The 10 Readiness Questions
Status: Core Product Philosophy Last Updated: January 3, 2026 Author: Derived from first-principles analysisThe Core Truth
You cannot deterministically evaluate semantic correctness, intent alignment, or harm. Therefore LLM-as-judge is not optional. It is the primary evaluation primitive. Everything else is an optimization layer.This is the inversion most tools miss.
Why This Matters
- Tracing tools show what happened
- Logging tools show when it broke
- Eval tools show whether it’s acceptable
The 10 Readiness Questions
Teams don’t think in “metrics.” They think in ship blockers. Before deploying an AI feature, you need confident answers to:| # | Question | What We’re Really Asking | Primary Eval Type |
|---|---|---|---|
| 1 | Intent - Does it do the right thing? | Did it complete the task as intended? | LLM-judge (intent alignment) |
| 2 | Grounding - Is it truthful & grounded? | Are claims grounded in provided context? | LLM-judge + numeric checks |
| 3 | Hallucination - Did it hallucinate? | Did it invent facts, features, or entities? | LLM-judge (source faithfulness) |
| 4 | Rules - Did it follow our rules? | Business logic, constraints, policies | Hybrid (formulas + judge) |
| 5 | Safety - Did it avoid harm? | No PII leaks, toxicity, dangerous advice | Hybrid (substring + judge) |
| 6 | Consistency - Is it consistent? | Same input → similar quality output | Statistical + judge |
| 7 | Quality - Is it good enough? | Meets minimum bar for UX/trust | LLM-judge (calibrated) |
| 8 | Robustness - Is it robust to manipulation? | Does it resist adversarial inputs? | LLM-judge (adversarial) |
| 9 | Brand Safety - Is it brand-safe? | On-brand tone, no reputation risk | LLM-judge (brand alignment) |
| 10 | Schema - Is the output structurally valid? | Correct format, parseable output | Deterministic (schema validation) |
The Reality
Only 2 categories are fully deterministic: format (Schema) + performance.

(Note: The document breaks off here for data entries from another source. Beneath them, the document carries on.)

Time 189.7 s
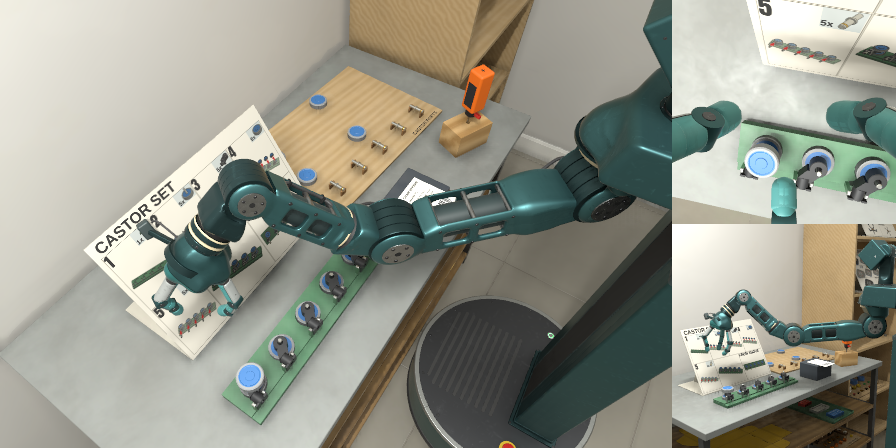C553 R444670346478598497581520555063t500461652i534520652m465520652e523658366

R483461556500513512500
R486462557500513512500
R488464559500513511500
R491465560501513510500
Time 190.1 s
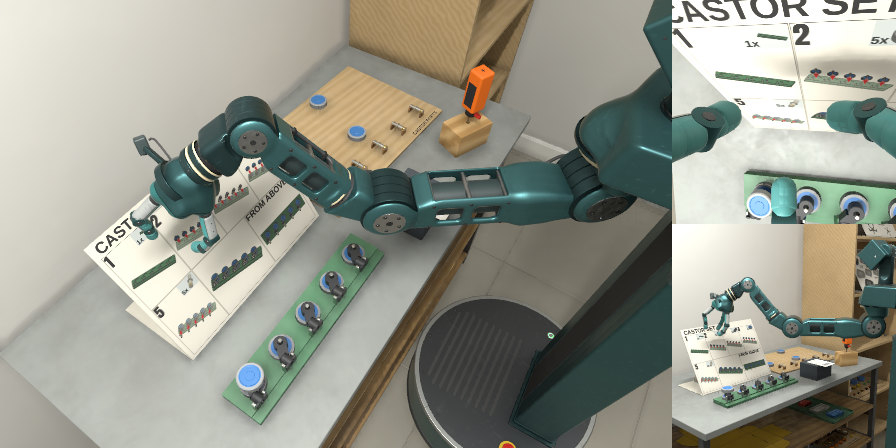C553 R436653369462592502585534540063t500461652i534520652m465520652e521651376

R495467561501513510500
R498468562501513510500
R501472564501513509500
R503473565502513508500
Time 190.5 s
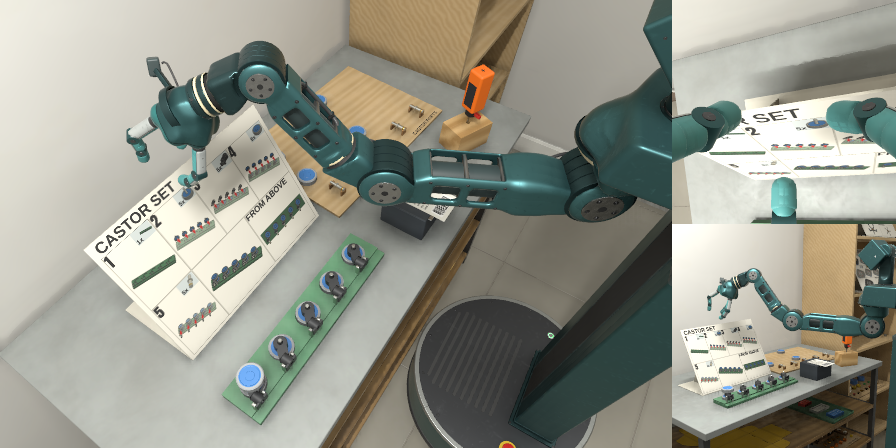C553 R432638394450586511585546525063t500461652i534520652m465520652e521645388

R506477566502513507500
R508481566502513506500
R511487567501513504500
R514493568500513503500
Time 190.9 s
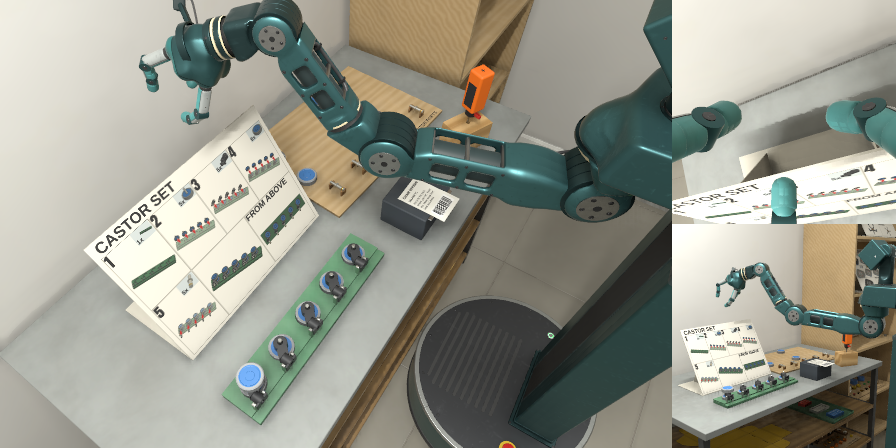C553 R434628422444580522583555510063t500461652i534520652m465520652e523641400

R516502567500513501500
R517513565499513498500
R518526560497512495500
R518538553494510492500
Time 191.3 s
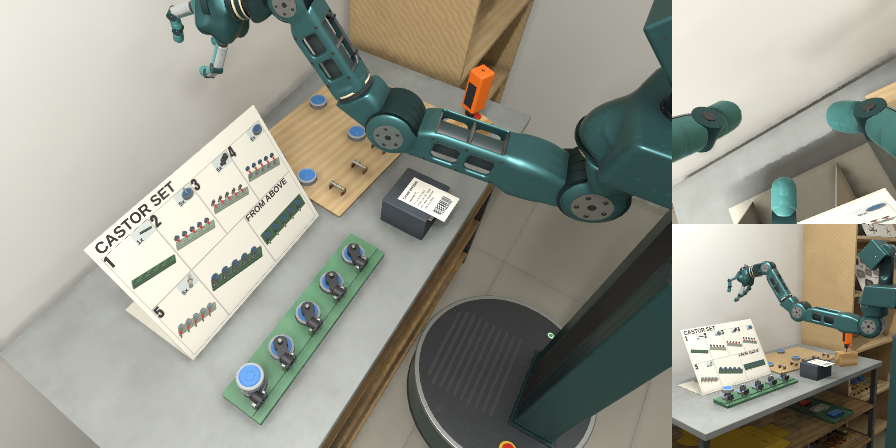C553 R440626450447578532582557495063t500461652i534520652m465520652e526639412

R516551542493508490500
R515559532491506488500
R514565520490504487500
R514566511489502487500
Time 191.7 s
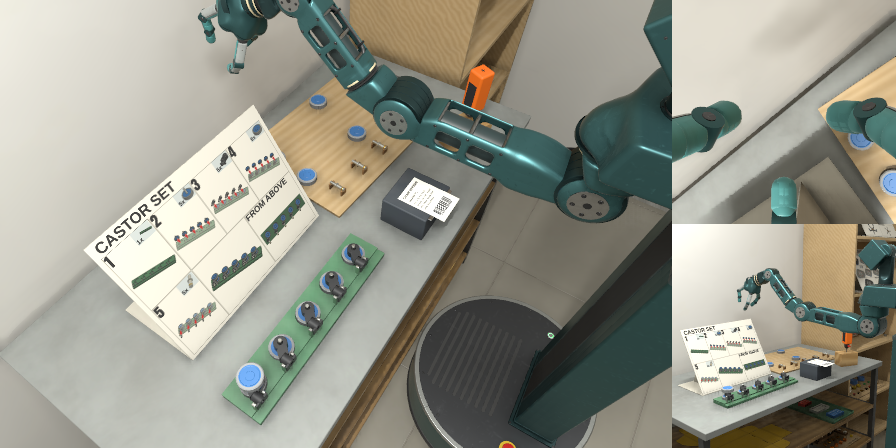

Everything else is judgment.Detailed Failure Modes by Category
GROUNDING (Can it be trusted?)
| Failure Mode | Example | Evaluation Method |
|---|---|---|
| Numeric hallucination | Says “450,000 | Deterministic: extract & compare numbers |
| Factual invention | Cites a study that doesn’t exist | LLM-judge: “Does this claim appear in the source?” |
| Entity confusion | Attributes quote to wrong person | LLM-judge: cross-reference entities |
| Date/time errors | Says “submitted March 5” when it was March 15 | Deterministic if structured; LLM if prose |
| Feature hallucination | Describes a product feature that doesn’t exist | LLM-judge with product knowledge |
BEHAVIOR (Does it do the job?)
| Failure Mode | Example | Evaluation Method |
|---|---|---|
| Task incompletion | Asked to summarize 5 points, only covers 3 | LLM-judge: “Were all requested elements addressed?” |
| Instruction violation | Told “be brief”, writes 2000 words | Deterministic (word count) + LLM (spirit of brevity) |
| Wrong task entirely | Asked for analysis, gives a story | LLM-judge: task classification |
| Off-topic drift | Starts answering, veers into unrelated territory | LLM-judge: relevance scoring |
| Missing the point | Technically answers but misses what user really wanted | LLM-judge: intent alignment |
CONSISTENCY (Can it be relied upon?)
| Failure Mode | Example | Evaluation Method |
|---|---|---|
| Self-contradiction | Says “approved” in one sentence, “rejected” in another | LLM-judge: internal consistency check |
| Context contradiction | Output contradicts the document it was given | LLM-judge: source comparison |
| Logical incoherence | Conclusion doesn’t follow from reasoning | LLM-judge: logical validity |
| Tone inconsistency | Professional brief suddenly becomes casual | LLM-judge: style consistency |
| Cross-run variance | Same prompt gives wildly different quality | Statistical + LLM quality scoring |
SAFETY (Will it cause harm?)
| Failure Mode | Example | Evaluation Method |
|---|---|---|
| PII leakage | Outputs real customer email from training | Deterministic: substring/regex for known PII |
| Prompt injection success | User tricks it into ignoring instructions | LLM-judge: did it follow system prompt? |
| Toxic content | Generates offensive language | Classifier + LLM-judge |
| Dangerous advice | Medical/legal/financial misguidance | Domain-specific LLM-judge |
| Jailbreak | Bypasses safety guardrails | LLM-judge: refusal detection |
QUALITY (Is it good enough?)
| Failure Mode | Example | Evaluation Method |
|---|---|---|
| Unhelpful | Technically correct but useless | LLM-judge: helpfulness rating |
| Unclear | Confusing or ambiguous phrasing | LLM-judge: clarity scoring |
| Wrong detail level | Too verbose or too sparse | LLM-judge: appropriateness for context |
| Poor structure | Wall of text when bullets expected | Format check + LLM-judge |
| Wrong tone | Formal when casual needed, or vice versa | LLM-judge: tone classification |
FORMAT (Is it machine-parseable?)
| Failure Mode | Example | Evaluation Method |
|---|---|---|
| Invalid JSON/XML | Missing brackets, syntax errors | Deterministic: parse it |
| Schema mismatch | Wrong field names, missing required fields | Deterministic: schema validation |
| Type errors | String where number expected | Deterministic: type checking |
| Encoding issues | Broken unicode, escape sequences | Deterministic |
RELIABILITY (Will it work in production?)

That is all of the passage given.